[News] Memory Titans Vie for Control in HBM Tech, Who Will Shape the Next-Gen?

2023-12-08 Semiconductors editor

Market reports suggest Nvidia’s new product release cycle has shortened from two to a year, sparking intense competition among major memory companies in the realm of next-gen High Bandwidth Memory (HBM) technology. Samsung, SK Hynix, and Micron are fervently competing, with SK Hynix currently holding the dominant position in the HBM market. However, Micron and Samsung are strategically positioned, poised for a potential overtake, reported by TechNews.

Current Status of the HBM Industry

SK Hynix made a breakthrough in 2013 by successfully developing and mass-producing HBM using the Through Silicon Via (TSV) architecture. In 2019, they achieved success with HBM2E, maintaining the overwhelming advantage in the HBM market. According to the latest research from TrendForce, Nvidia plan to partner with more HBM suppliers. Samsung, as one of the suppliers, its HBM3 (24GB) is anticipated to complete verification with NVIDIA by December this year.

Regarding HBM3e progress, Micron, SK Hynix, and Samsung provided 8-layer (24GB) Nvidia samples in July, August, and October, respectively, with the fastest verification expected by year-end. All three major players anticipate completing verification in the first quarter of 2024.

As for HBM4, the earliest launch is expected in 2026, with a stack increase to 16 layers from the existing 12 layers. The memory stack will likely adopt a 2048-bit memory stack connection interface, driving demand for the new “Hybrid Bonding” stacking method. The 12-layer HBM4 product is set to launch in 2026, followed by the 16-layer product expected in 2027.

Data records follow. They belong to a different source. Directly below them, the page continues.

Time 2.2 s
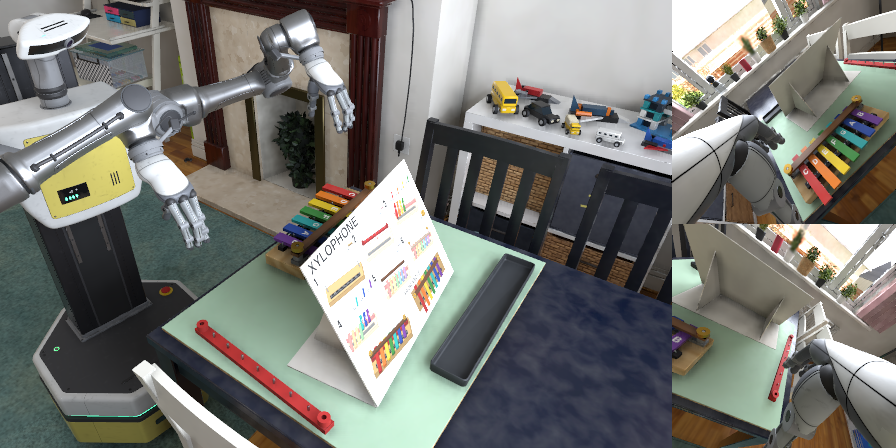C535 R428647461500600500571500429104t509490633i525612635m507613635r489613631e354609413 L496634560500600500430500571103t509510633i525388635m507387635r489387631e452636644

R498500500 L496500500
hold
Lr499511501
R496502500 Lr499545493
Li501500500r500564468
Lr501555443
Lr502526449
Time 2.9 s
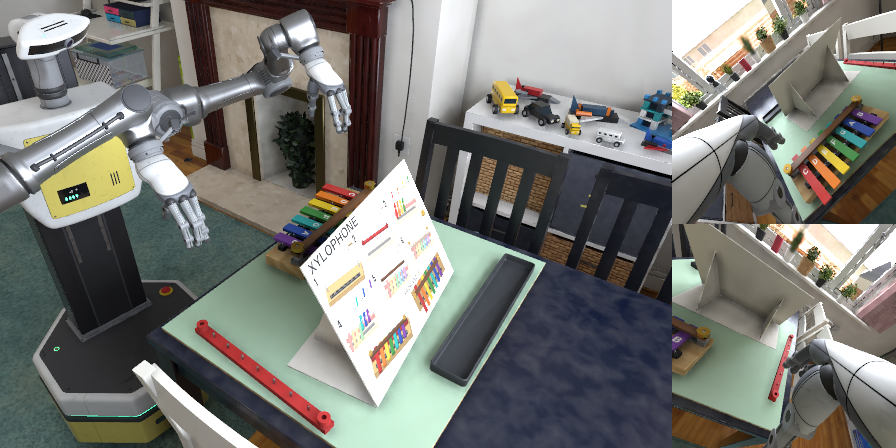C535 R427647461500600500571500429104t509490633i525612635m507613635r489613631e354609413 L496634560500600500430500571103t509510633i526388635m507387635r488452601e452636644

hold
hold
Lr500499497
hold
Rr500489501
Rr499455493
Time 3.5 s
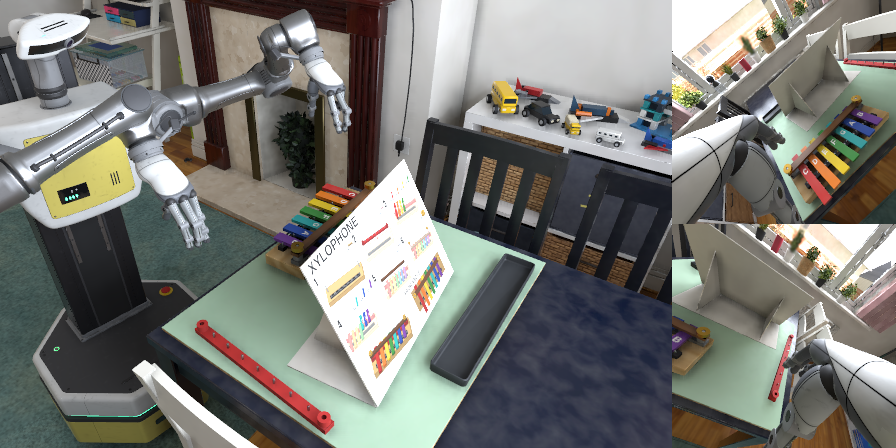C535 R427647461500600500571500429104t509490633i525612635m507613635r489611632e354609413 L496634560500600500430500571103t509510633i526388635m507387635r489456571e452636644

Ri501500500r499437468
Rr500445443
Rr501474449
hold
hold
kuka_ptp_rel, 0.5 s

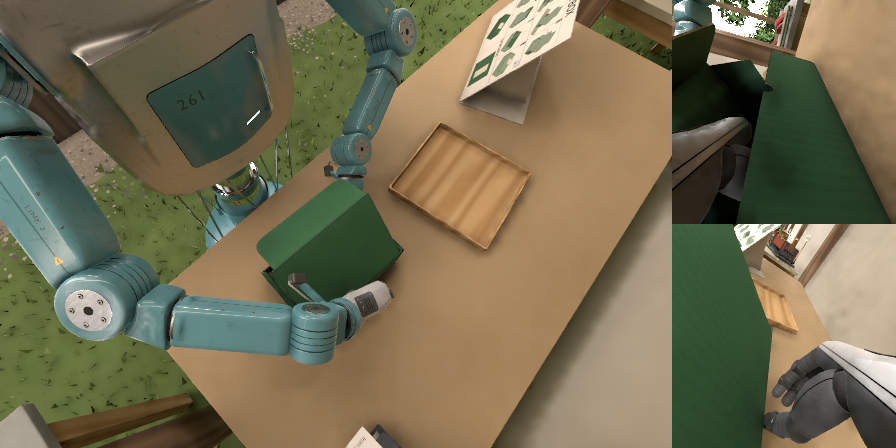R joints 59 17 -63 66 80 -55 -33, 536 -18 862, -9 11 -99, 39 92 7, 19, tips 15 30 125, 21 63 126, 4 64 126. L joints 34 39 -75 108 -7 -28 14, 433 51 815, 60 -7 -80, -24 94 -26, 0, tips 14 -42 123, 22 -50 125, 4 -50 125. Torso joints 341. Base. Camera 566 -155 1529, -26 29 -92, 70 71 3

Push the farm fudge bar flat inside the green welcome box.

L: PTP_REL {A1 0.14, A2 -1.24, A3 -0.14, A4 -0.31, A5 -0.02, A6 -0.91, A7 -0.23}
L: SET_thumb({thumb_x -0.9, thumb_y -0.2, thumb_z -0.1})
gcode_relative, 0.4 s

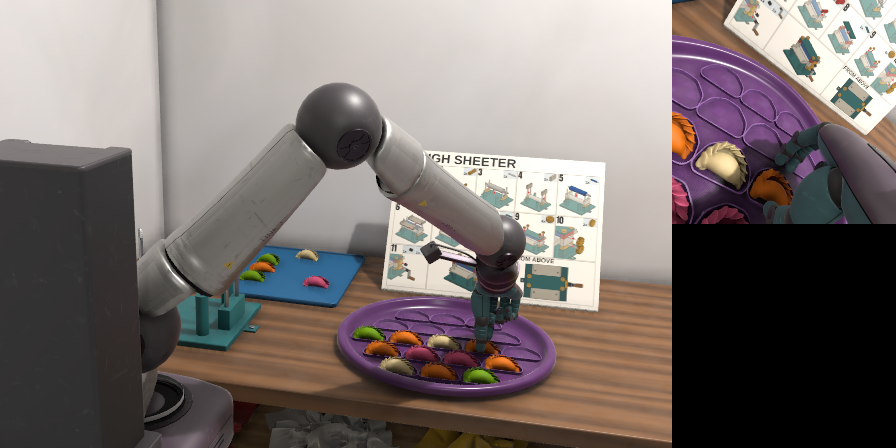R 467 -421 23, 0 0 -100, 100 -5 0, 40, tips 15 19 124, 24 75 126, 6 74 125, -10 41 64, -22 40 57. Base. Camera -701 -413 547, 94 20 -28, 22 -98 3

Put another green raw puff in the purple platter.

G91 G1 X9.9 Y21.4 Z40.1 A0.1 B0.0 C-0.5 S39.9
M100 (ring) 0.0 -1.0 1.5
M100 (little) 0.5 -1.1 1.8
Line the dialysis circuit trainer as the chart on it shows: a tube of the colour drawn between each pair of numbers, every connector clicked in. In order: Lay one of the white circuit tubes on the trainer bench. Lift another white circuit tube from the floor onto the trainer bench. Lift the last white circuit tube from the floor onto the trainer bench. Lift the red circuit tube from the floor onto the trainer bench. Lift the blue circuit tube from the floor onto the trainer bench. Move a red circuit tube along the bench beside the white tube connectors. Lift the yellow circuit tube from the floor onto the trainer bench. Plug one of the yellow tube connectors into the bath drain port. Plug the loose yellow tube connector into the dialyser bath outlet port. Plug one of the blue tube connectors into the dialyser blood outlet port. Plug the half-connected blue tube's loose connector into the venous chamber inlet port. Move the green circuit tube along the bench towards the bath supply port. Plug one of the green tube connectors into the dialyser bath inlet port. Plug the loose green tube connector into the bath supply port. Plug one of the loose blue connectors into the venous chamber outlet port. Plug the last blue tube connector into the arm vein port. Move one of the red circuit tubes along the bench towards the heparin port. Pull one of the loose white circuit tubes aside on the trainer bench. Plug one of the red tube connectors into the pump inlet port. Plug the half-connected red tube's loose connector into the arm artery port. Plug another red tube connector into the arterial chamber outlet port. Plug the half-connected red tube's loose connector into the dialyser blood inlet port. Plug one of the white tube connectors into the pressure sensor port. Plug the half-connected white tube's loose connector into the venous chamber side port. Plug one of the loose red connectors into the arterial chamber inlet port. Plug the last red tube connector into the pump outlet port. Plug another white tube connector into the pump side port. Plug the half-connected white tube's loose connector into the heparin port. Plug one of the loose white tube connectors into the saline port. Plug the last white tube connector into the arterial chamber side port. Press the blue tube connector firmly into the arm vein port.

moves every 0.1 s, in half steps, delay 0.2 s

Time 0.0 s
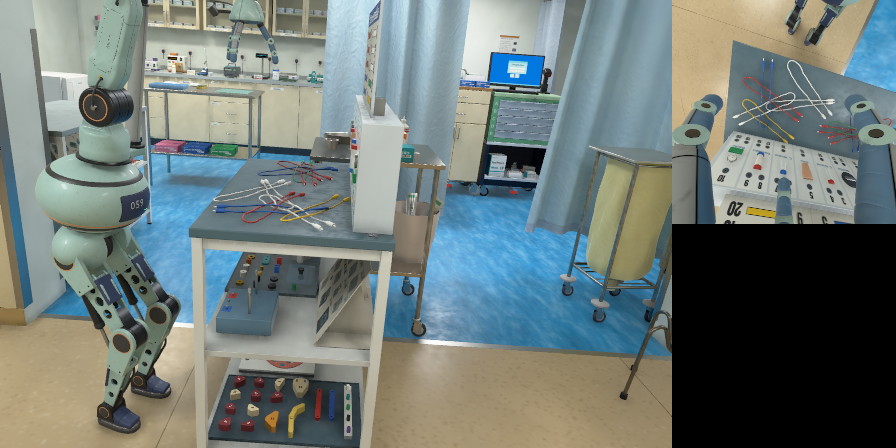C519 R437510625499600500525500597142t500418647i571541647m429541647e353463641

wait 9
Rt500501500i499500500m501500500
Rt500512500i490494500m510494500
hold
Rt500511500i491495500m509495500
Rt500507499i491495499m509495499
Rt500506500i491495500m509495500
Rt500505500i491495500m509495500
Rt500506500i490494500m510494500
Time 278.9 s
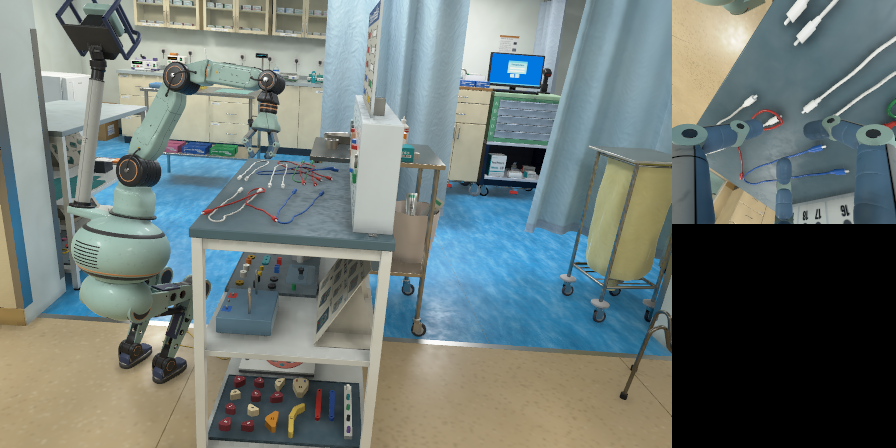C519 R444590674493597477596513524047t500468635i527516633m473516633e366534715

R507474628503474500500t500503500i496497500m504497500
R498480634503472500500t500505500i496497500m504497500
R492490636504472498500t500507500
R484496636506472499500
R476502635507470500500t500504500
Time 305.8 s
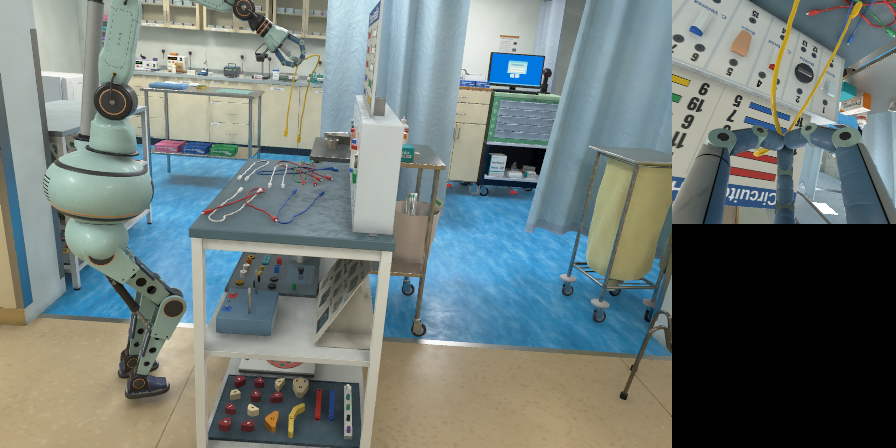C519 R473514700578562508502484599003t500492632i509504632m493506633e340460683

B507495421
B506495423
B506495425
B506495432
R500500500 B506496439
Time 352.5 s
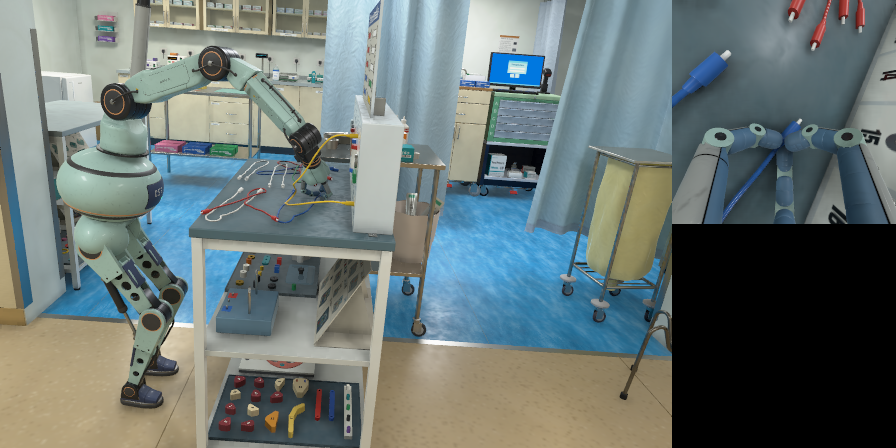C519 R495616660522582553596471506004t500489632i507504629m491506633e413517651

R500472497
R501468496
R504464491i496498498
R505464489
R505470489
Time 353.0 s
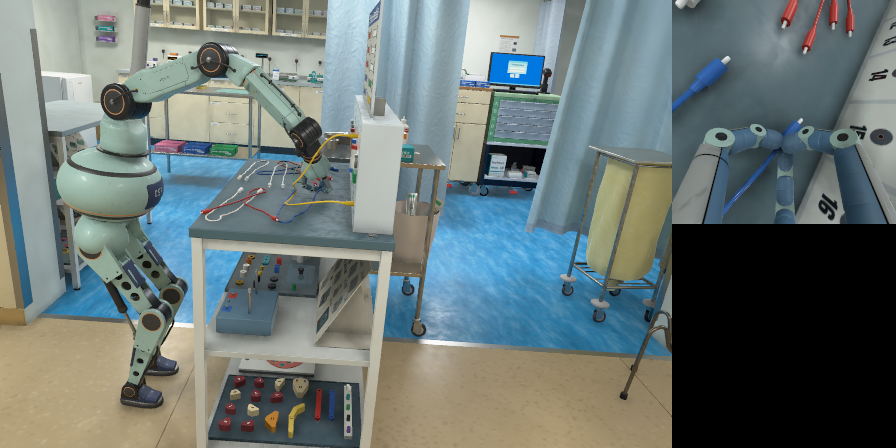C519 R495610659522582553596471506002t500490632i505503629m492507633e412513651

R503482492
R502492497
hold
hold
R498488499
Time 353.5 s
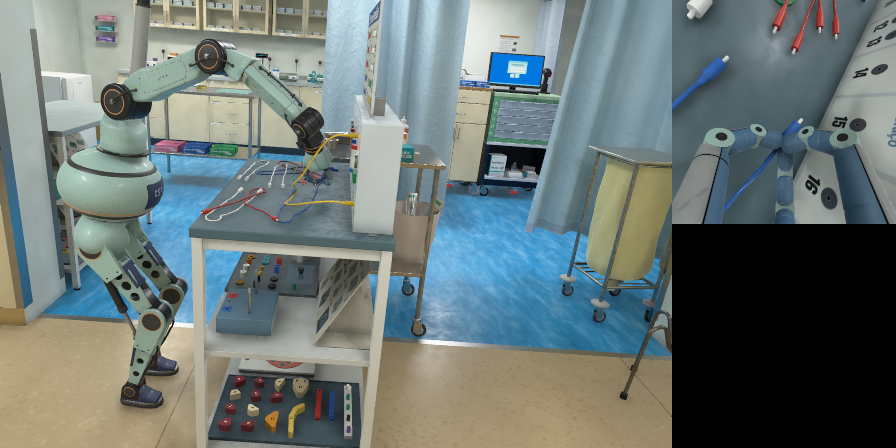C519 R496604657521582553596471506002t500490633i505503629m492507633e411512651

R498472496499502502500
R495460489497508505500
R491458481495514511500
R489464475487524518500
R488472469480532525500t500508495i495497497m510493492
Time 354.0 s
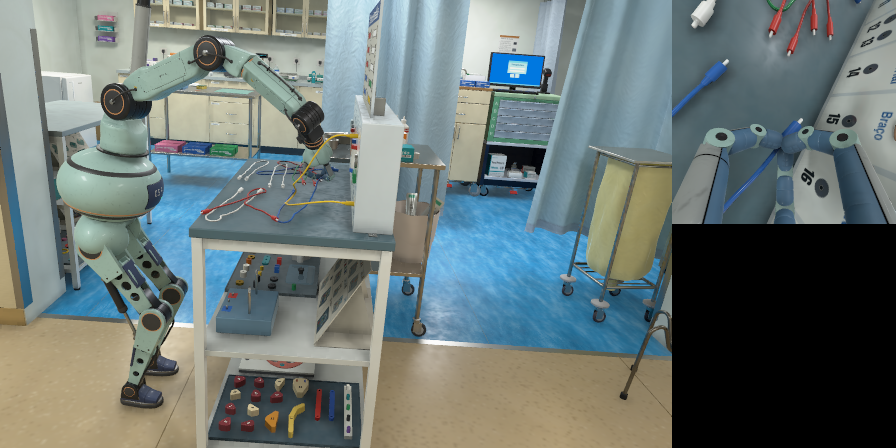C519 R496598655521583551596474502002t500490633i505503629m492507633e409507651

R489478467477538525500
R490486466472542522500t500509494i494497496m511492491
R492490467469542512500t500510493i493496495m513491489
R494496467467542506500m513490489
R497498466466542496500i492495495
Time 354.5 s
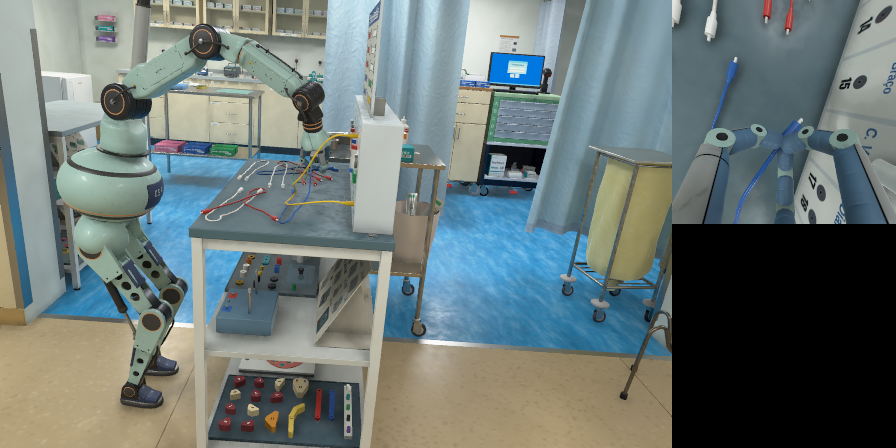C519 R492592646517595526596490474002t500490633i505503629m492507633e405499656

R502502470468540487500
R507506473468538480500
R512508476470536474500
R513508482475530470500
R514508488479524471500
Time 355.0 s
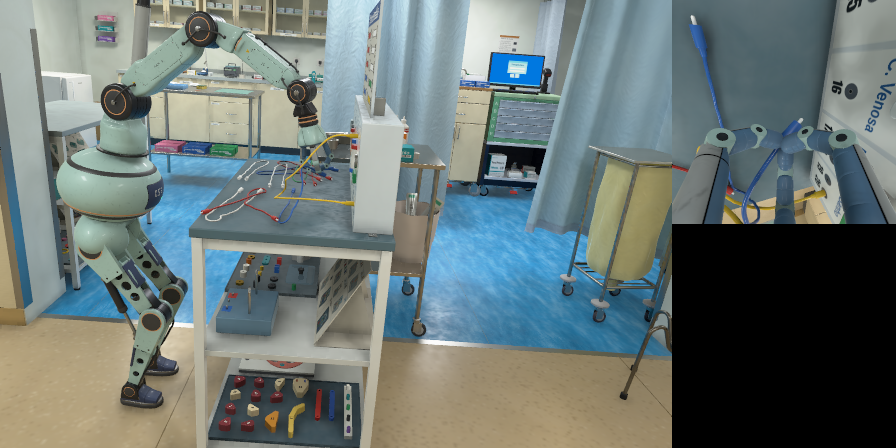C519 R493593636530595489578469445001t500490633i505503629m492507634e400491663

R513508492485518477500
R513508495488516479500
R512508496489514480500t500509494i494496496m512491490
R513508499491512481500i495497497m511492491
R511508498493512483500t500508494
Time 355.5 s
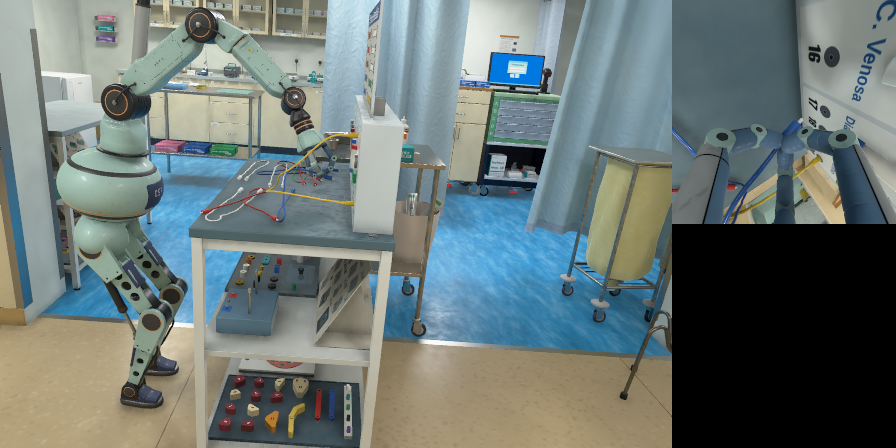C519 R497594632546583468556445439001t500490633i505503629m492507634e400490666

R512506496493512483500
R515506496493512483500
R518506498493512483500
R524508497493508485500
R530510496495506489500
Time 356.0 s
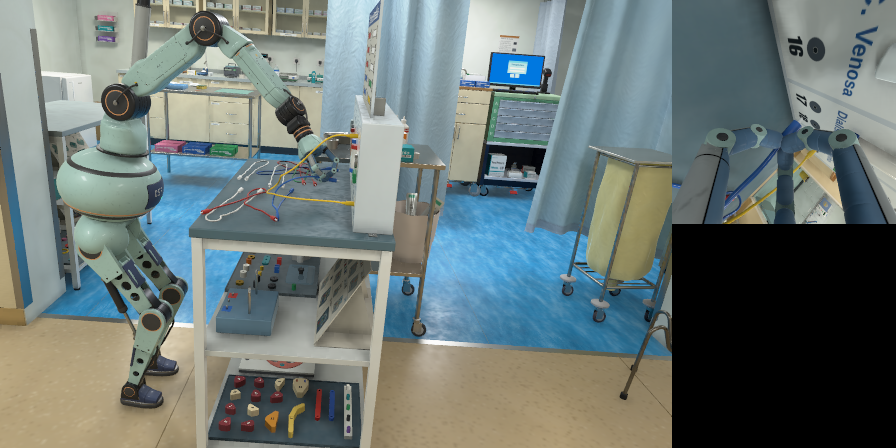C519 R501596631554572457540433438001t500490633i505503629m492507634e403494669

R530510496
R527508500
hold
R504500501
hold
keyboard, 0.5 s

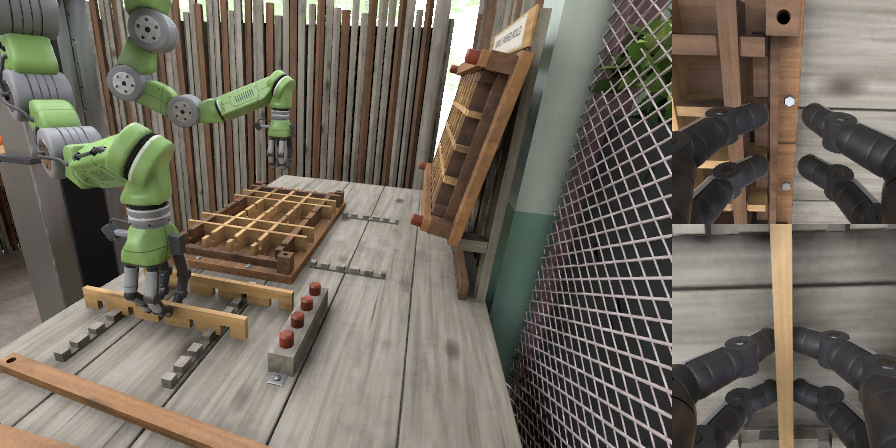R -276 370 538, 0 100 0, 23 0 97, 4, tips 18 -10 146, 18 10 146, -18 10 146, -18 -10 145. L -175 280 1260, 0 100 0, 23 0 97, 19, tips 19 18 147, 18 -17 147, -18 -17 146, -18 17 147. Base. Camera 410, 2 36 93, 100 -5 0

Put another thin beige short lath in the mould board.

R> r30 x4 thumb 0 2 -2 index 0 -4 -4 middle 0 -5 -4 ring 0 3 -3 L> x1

Navigating HBM4, the New Technologies and Roadmaps of Memory Industry Leaders

SK Hynix

According to reports from Business Korea, SK Hynix is preparing to adopt “2.5D Fan-Out” packaging for the next-generation HBM technology. This move aims to enhance performance and reduce packaging costs. This technology, not previously used in the memory industry but common in advanced semiconductor manufacturing, is seen as having the potential to “completely change the semiconductor and foundry industry.” SK Hynix plans to unveil research results using this packaging method as early as next year.

The 2.5D Fan-Out packaging technique involves arranging two DRAM horizontally and assembling them similar to regular chips. The absence of a substrate beneath the chips allows for thinner chips, significantly reducing the thickness when installed in IT equipment. Simultaneously, this technique bypasses the Through Silicon Via (TSV) process, providing more Input/Output (I/O) options and lowering costs. 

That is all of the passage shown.